[Hot docs media downloads are down, at least here in the Reference Library. So no photo for you!]
Last night I watched another slow-paced doc about migrants — this time, asylum seekers — and I was lulled into such a deep ravine of slumbererous sludge I couldn’t even bring myself to get up and leave. I should have brought a pillow and caught up on my sleep.
Seaview sucked all the more poignantly because of its potential. Seaview is a former holiday resort built after World War II on Ireland’s coast where middle class English families could go for cheap vacations. 6000 people could live there at a time. Now Seaview has about 800 residents — asylum seekers who wait up to six or seven years to find out whether Ireland will grant them entry as refugees.

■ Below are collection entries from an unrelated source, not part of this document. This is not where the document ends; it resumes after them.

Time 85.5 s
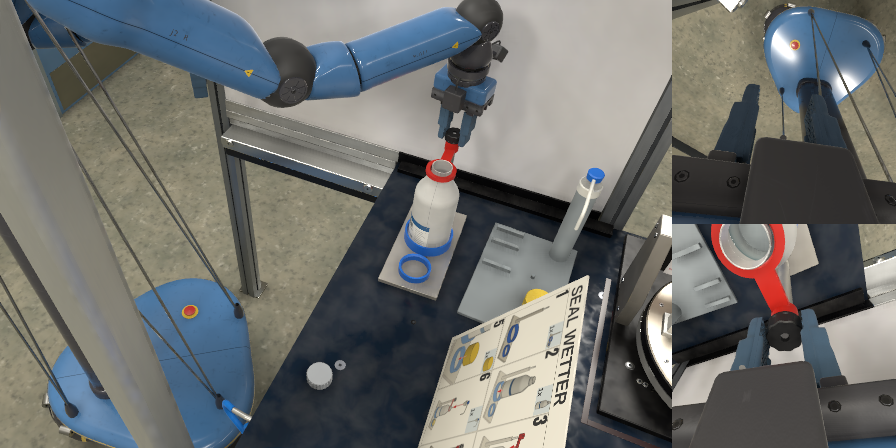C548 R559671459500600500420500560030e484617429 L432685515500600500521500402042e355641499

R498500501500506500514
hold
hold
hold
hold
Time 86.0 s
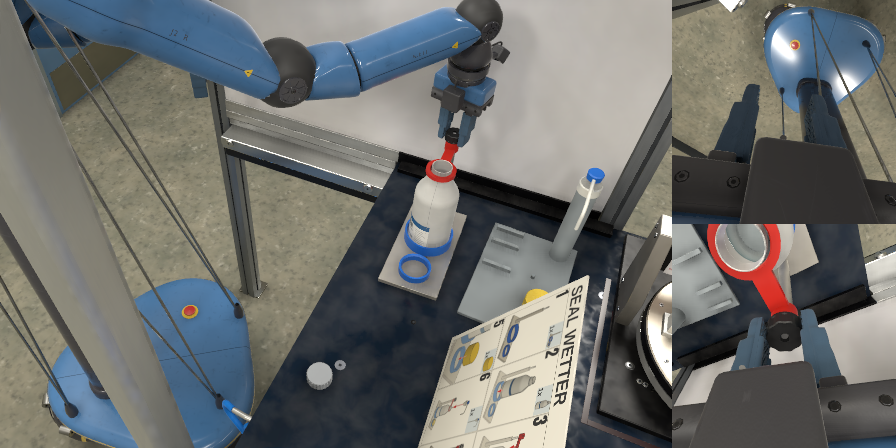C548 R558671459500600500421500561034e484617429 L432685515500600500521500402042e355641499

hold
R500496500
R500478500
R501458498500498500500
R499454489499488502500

Only one in ten is accepted, allowed to join the 5% of foreigners in Ireland who are also refugees.
The situation is melancholy. Extremely. So melancholy that for what seemed like two thirds of the film, directors Nicky Gogan and Paul Rowley’s cameras trained principally, sentimentally, even obsessively on empty chairs, empty swimming pools, empty hallways. Yes, I got the point: this place is a horrible institution to live day in and day out. The problem was they put the baby in sulphuric, muddy bathwater (leaving only one option). They confused the institution being unbearable with the documentary being unbearable. Now even my review is belabouring the point!
Okay, all that said, there were several watchable bits: Images of a man on a hunger strike who refuses to speak; bright-eyed children only slowly discovering the miseries of institutional life; a little-too-crude selection of refugees saying how desperate they were to work and contribute taxes instead of burdening the Irish taxpayer.
Hoping for better fare today. Meanwhile, Seaview does play again, Thursday at 2 at Isabel Bader, in case you’re suffering from daytime insomnia.